É claro que, em princípio, poderia o legislador poderia atribuir este papel a
outra pessoa, que não o juiz. Em outros sistemas, confere-se ao Ministério Público este
papel, devendo, no Brasil, prestar-se a isto a Defensoria Pública. Todavia, até que estes
órgãos estejam capacitados a atender a demanda enorme (considerada a parcela da
população brasileira que seria destinatária desse papel assistencial), ou mesmo
supletivamente, não há razão, ao que parece, para se desautorizar tal conduta ao
magistrado.
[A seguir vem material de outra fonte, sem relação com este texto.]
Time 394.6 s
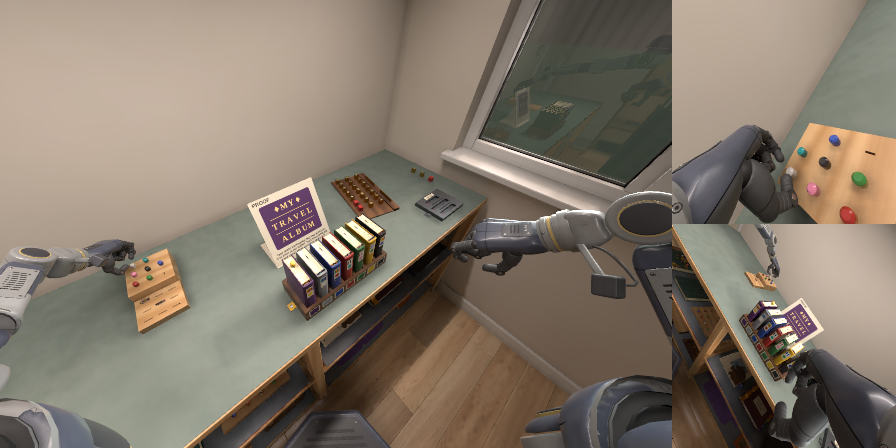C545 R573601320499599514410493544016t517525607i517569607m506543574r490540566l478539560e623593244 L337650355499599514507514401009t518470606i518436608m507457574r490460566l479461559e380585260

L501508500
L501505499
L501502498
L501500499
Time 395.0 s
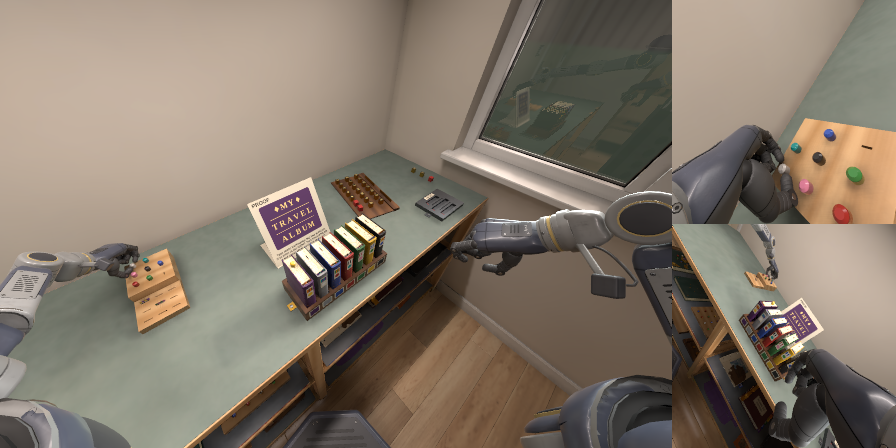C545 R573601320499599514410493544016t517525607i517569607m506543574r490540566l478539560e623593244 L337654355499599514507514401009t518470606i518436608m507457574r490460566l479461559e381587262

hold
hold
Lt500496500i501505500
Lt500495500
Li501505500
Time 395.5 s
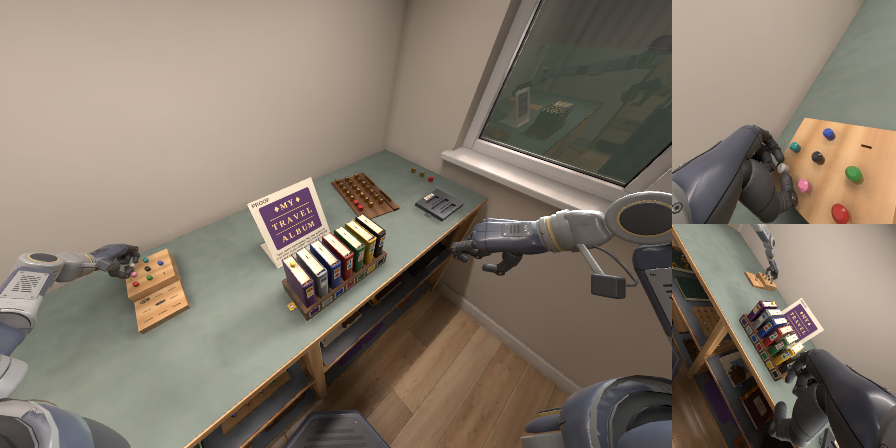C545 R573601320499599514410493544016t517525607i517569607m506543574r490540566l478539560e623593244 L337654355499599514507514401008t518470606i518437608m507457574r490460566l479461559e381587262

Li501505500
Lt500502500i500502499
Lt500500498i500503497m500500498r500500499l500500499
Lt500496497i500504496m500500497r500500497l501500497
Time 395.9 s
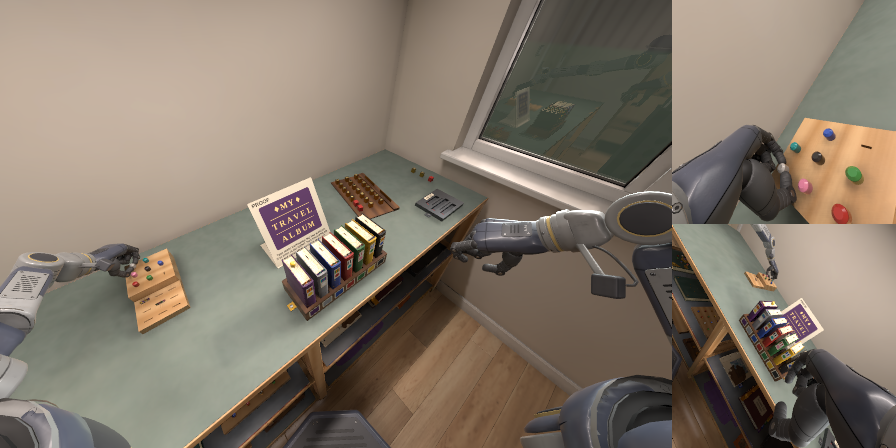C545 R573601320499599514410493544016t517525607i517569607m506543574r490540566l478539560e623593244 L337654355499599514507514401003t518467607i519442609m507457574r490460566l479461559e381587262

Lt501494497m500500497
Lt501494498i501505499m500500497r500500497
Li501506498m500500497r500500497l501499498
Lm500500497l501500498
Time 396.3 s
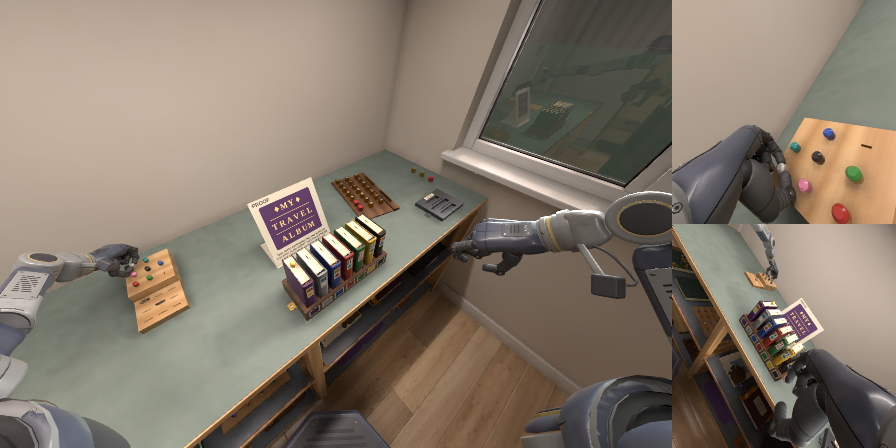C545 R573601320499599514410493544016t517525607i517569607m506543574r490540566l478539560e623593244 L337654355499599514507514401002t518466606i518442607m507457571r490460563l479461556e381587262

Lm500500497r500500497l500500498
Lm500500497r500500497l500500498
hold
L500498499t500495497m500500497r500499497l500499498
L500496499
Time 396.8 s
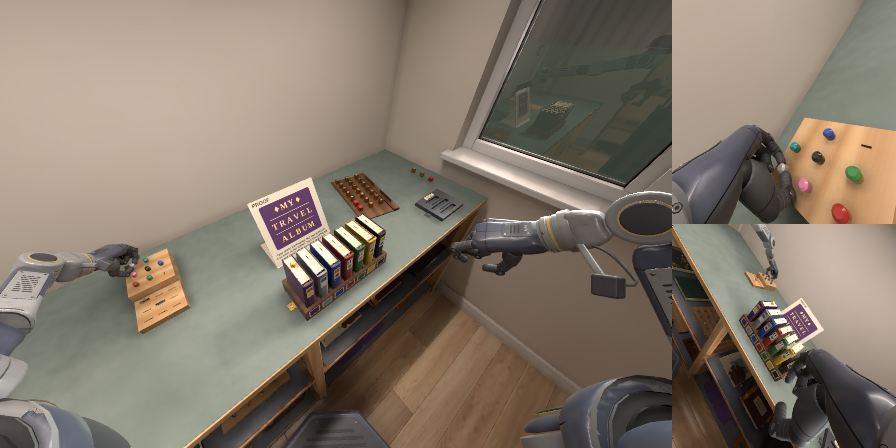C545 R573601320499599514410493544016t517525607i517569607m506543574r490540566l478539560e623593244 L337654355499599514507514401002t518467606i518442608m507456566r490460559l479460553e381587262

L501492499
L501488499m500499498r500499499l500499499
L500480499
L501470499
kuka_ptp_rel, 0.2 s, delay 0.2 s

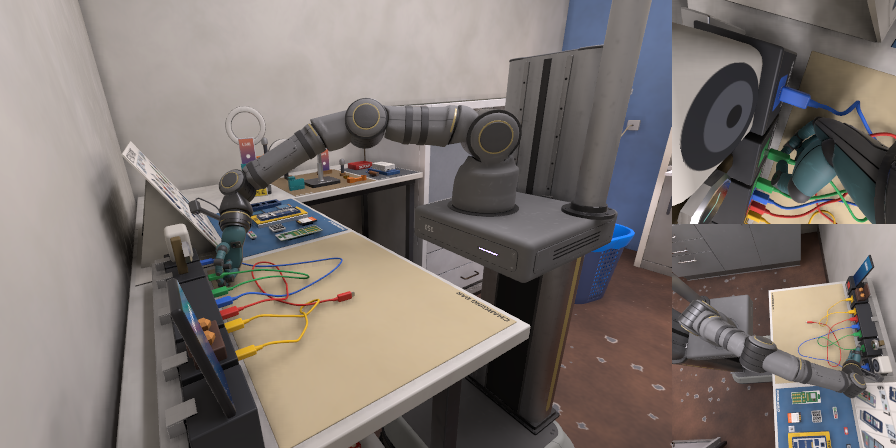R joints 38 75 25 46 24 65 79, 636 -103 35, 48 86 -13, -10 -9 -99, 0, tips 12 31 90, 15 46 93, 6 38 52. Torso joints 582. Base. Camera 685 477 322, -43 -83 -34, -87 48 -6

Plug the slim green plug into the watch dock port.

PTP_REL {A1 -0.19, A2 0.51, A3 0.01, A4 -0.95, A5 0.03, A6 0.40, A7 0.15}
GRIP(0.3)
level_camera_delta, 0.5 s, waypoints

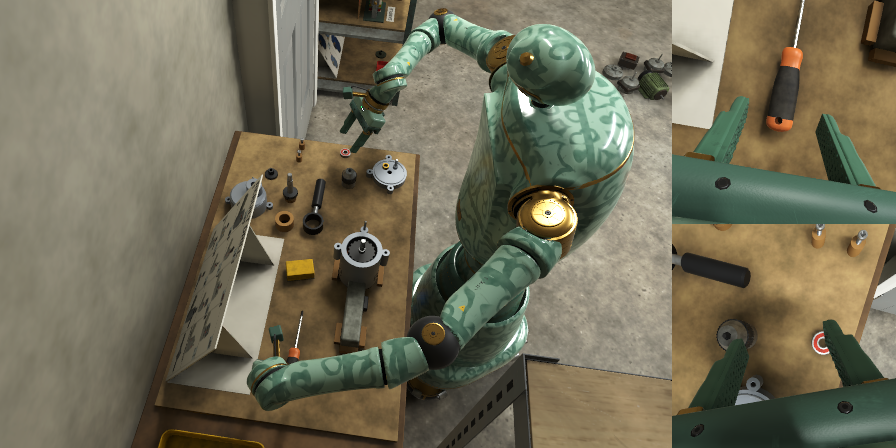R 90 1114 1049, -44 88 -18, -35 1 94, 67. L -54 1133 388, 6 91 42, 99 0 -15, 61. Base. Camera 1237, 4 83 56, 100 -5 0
Se o juiz deve assumir seu papel de agente político, comprometido com os
objetivos do Estado, parece razoável que ele deva zelar pela prestação de justiça
(efetiva) e pela adequada realização dos direitos.

83 Assim, por exemplo, a falta de prova das afirmações feitas, ou a ausência de defesa pelo réu, poderiam
– e geram normalmente – gerar a vitória da parte contrária, mesmo que, formalmente, devessem gerar
conseqüências distintas da renúncia ou do reconhecimento.